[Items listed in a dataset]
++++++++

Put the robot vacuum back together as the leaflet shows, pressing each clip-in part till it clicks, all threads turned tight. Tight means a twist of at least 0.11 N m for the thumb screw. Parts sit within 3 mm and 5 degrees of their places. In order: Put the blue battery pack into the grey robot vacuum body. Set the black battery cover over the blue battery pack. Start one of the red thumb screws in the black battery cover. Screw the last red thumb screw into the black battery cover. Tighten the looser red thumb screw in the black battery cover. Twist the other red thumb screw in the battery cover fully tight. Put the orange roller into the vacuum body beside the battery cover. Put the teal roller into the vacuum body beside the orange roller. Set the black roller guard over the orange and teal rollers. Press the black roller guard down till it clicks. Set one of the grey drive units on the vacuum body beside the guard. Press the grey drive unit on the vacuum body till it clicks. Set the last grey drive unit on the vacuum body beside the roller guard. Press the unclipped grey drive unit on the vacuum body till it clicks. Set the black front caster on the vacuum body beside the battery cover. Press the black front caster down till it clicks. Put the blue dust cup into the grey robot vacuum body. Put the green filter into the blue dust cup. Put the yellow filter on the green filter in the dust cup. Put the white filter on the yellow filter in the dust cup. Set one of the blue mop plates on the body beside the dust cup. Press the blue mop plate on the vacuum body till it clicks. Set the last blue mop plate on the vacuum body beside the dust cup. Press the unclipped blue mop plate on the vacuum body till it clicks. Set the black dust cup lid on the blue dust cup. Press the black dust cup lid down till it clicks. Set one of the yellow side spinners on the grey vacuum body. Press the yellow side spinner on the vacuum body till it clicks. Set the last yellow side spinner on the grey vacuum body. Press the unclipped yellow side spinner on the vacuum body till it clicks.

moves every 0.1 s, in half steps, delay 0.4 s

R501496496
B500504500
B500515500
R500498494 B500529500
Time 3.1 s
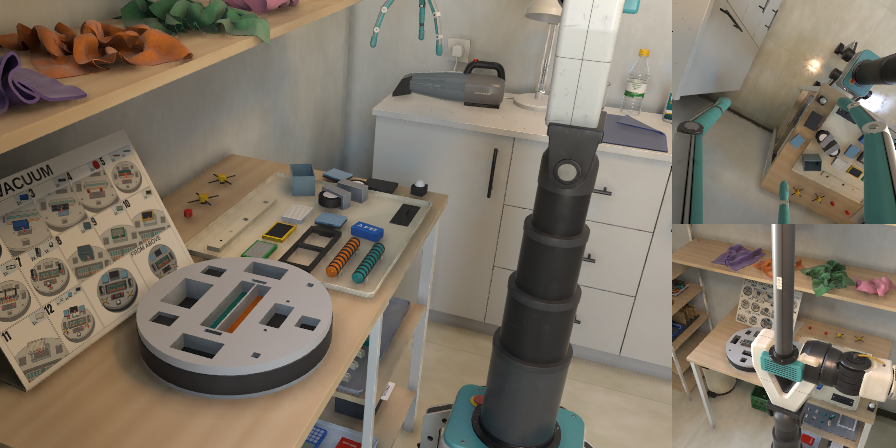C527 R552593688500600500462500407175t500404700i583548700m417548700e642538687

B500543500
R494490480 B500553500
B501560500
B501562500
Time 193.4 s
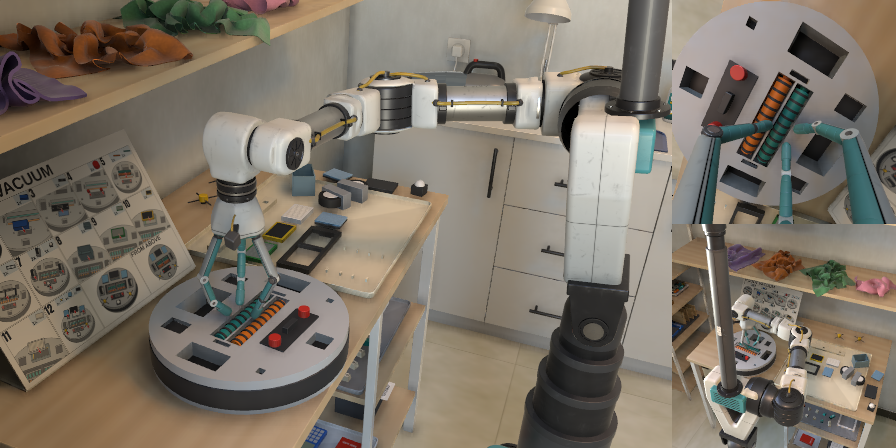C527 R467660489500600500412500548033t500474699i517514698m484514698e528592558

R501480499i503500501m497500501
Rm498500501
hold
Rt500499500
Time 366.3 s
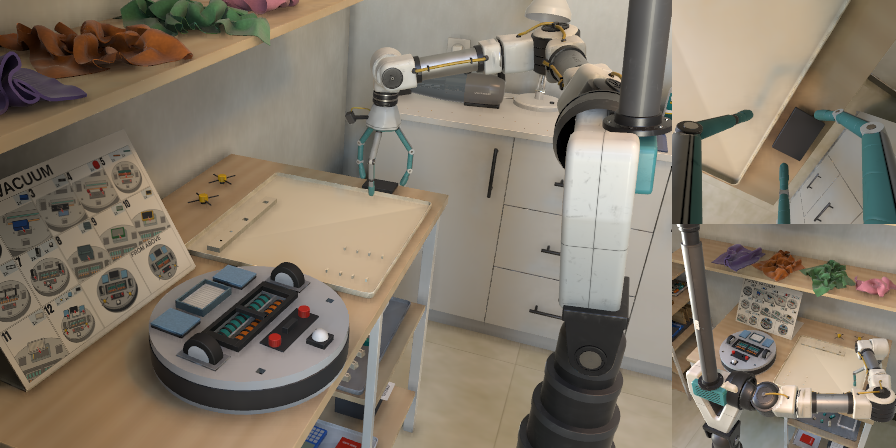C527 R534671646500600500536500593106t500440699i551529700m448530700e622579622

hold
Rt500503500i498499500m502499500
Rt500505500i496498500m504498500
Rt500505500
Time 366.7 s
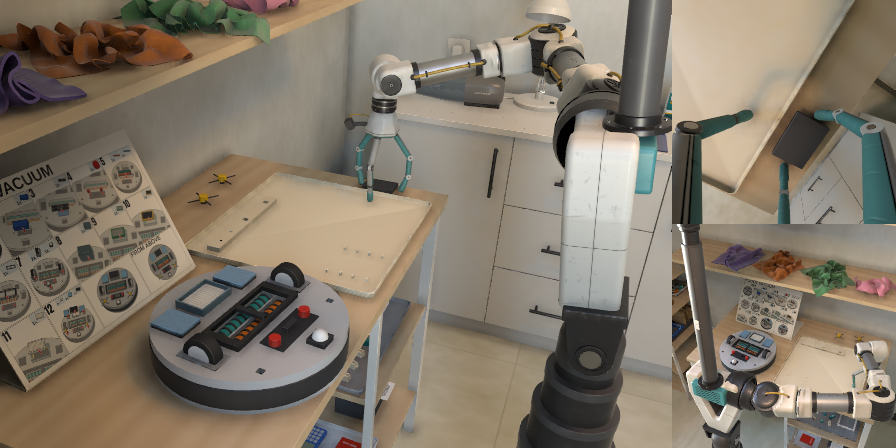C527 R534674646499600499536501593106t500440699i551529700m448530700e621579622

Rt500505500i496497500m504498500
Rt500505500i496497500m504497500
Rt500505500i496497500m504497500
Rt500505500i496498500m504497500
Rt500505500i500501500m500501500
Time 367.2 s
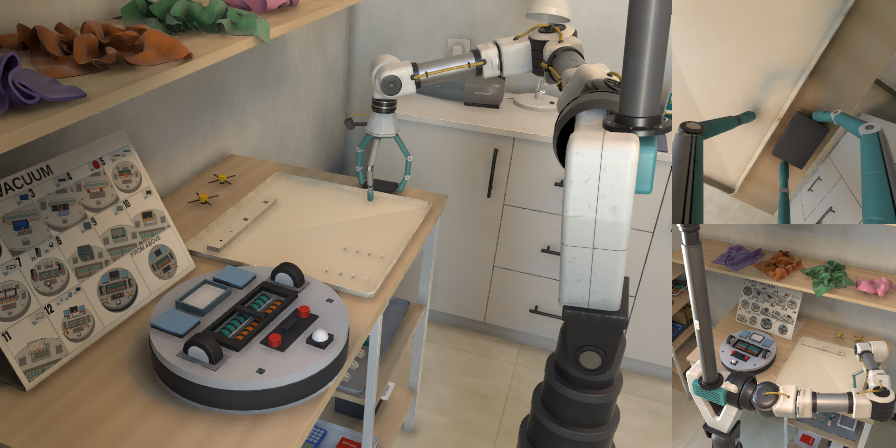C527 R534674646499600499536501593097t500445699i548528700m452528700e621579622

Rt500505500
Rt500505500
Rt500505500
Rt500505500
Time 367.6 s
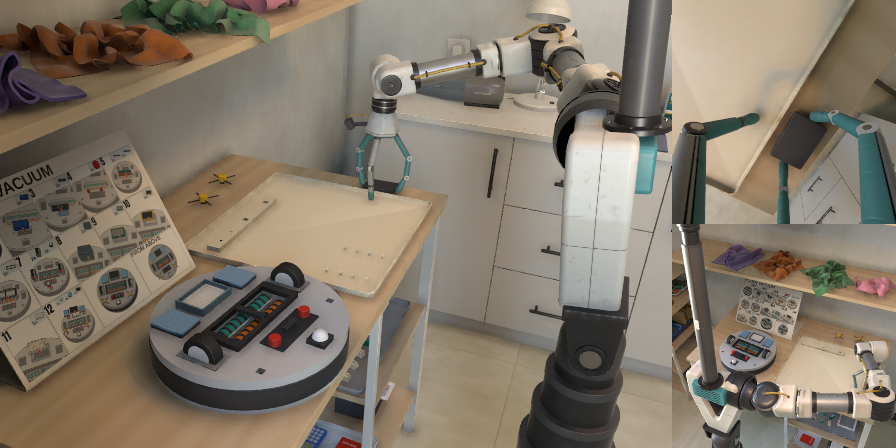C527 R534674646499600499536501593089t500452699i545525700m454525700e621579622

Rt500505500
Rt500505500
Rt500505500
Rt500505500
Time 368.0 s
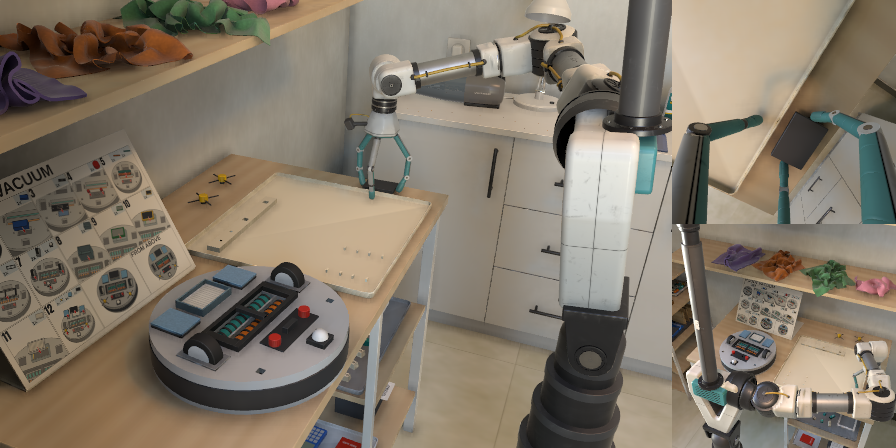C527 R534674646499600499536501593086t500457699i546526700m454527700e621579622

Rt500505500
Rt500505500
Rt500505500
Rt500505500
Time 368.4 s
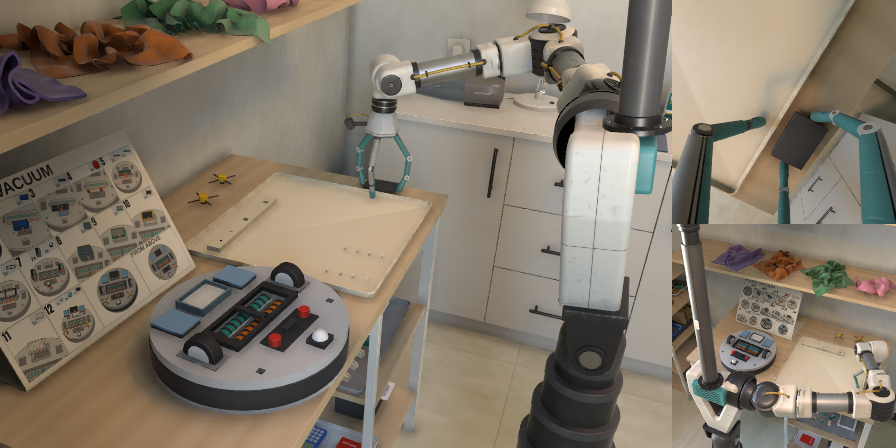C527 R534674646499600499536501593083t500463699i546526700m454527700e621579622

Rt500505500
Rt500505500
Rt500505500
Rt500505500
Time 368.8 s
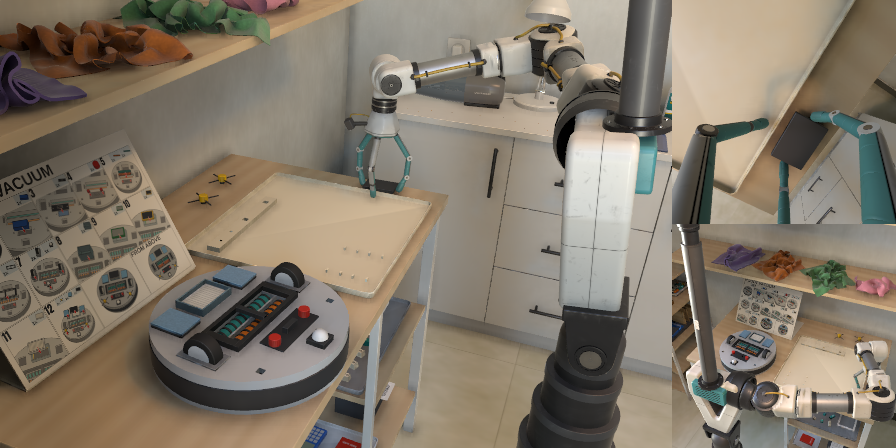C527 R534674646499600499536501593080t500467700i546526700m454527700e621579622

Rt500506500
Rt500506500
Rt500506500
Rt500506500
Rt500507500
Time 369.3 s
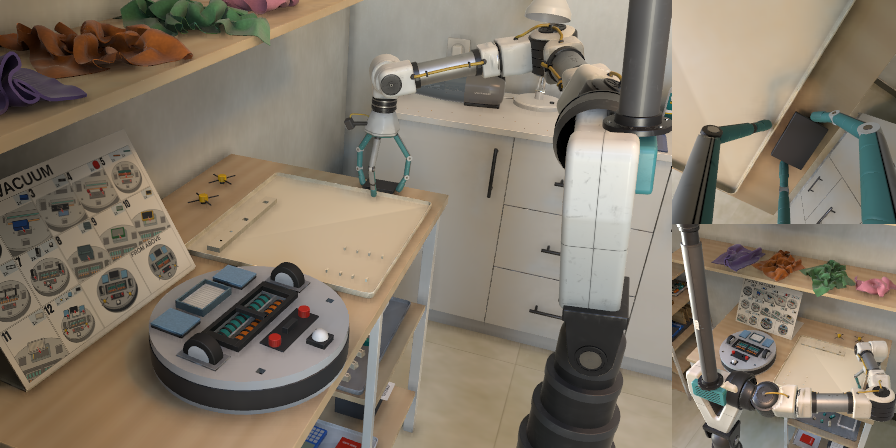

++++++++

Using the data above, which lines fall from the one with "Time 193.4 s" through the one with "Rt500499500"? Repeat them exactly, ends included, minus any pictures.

Time 193.4 s
C527 R467660489500600500412500548033t500474699i517514698m484514698e528592558

R501480499i503500501m497500501
Rm498500501
hold
Rt500499500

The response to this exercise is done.